In this setup, we have prod_dg with proddisk1 as a disk. the volume prod_lv contains the production database. We will create a snapshot, prod_slv, which will be in another disk group, snap_dg, using snapdisk1. the disk groups, and the volume prod_lv is already created. the disk snapdisk1 is mapped to both the production database server and the backup server. disk proddisk1 is only seen by the production server. Both hosts require a veritas volume manager key, as well as a veritas flashsnap key.

Now the goodies.
1. Add a DCO log to the production volume. This is a bitmap type log that tracks changes to the volume.
vxassist -g prod_dg addlog prod_lv logtype=dco

2. Enable fast resync on the production volume. This sets a flag where you can only sync changed data on a snap resync.
vxvol -g prod_dg set fastresync=on prod_lv

3. Join the snapshot disk group to the production disk group.
vxdg join snap_dg prod_dg

4. Create a snapshot of prod_lv, on to snapdisk1. This will create a plex of prod_lv, as well as a disabled DCO log attached to that plex.
vxassist -b -g prod_dg snapstart prod_lv snapdisk1

5. Monitor the sync process.
vxtask list or vxprint -ht -g prod_dg | grep SNAPDONE

6. You now want to make prod_lv quiet.
shutdown database, or put in to hot backup mode.

7. Perform a snapshot split.
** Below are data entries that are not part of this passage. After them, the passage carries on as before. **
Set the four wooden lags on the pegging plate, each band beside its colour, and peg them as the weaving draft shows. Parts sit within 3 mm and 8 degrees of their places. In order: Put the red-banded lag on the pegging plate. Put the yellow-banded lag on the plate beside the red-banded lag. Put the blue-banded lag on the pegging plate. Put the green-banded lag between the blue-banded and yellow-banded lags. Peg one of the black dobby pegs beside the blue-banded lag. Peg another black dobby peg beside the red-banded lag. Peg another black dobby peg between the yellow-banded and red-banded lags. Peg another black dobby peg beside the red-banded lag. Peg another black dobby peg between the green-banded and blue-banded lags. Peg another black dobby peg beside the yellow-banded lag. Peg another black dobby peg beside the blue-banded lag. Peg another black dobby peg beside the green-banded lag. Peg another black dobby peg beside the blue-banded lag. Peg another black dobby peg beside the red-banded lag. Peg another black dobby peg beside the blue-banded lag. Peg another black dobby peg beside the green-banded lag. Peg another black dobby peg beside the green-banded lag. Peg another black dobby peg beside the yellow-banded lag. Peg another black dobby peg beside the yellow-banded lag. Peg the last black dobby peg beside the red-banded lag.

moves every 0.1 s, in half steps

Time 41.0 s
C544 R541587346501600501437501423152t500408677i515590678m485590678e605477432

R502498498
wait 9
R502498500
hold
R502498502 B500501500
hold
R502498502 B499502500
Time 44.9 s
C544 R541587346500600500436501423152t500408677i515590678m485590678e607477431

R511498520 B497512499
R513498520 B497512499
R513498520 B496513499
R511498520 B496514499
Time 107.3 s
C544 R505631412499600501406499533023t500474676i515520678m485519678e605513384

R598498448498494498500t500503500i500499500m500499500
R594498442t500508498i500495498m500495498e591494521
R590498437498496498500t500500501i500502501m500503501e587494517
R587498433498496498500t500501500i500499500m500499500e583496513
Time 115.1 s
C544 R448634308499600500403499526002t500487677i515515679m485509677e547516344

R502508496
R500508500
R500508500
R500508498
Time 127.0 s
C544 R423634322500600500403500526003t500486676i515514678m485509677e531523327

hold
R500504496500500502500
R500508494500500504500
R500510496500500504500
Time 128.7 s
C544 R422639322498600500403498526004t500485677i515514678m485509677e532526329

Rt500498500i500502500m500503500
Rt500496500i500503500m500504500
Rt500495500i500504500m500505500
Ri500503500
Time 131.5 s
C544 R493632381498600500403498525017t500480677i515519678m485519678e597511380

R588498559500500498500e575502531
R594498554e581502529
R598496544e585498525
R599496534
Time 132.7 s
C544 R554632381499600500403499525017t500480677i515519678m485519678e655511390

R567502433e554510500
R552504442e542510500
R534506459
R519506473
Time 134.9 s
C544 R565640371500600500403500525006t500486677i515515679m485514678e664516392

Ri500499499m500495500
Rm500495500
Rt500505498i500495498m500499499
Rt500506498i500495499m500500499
This will take the plex created by the snapstart, and make it an independent volume.
vxassist -g prod_dg snapshot prod_lv prod_slv

8. You can use prod_lv once again.
startup database, or remove from hot backup mode

9. Split the snapshot disk in to its own disk group, and deport.
vxdg split prod_dg snap_dg prod_slv
vxdg deport snap_dg

10. You can then import, mount and backup prod_slv on the off-host backup server.

To perform a snapshot refresh:
1. Import the snapshot disk group.
vxdg import snap_dg

2. Recover and start the snapshot volume.
vxrecover -g snap_dg -m prod_slv
vxvol -g snap_dg start prod_slv

3. Join the snapshot disk group to the production disk group.
vxdg join snap_dg prod_dg

4. Resync the snapshot volume from the production volume. Because of the DCO log, and fastresync, only changed blocks are copied.
vxassist -g prod_dg snapback prod_slv

5. Monitor the resync.
vxtask list or vxprint -ht -g prod_dg | grep SNAPDONE

6. Once resync is complete, make disks quiet.
Throw oracle in to hot-backup mode

7. Perform a snapshot split.
vxassist -g prod_dg snapshot prod_lv prod_slv

8. You can once again use the disks.
Remove oracle from hot-backup mode

9. Split and deport the snapshot disks.
vxdg split prod_dg snap_dg prod_slv
vxdg deport snap_dg

I do not support the above, but it works for me.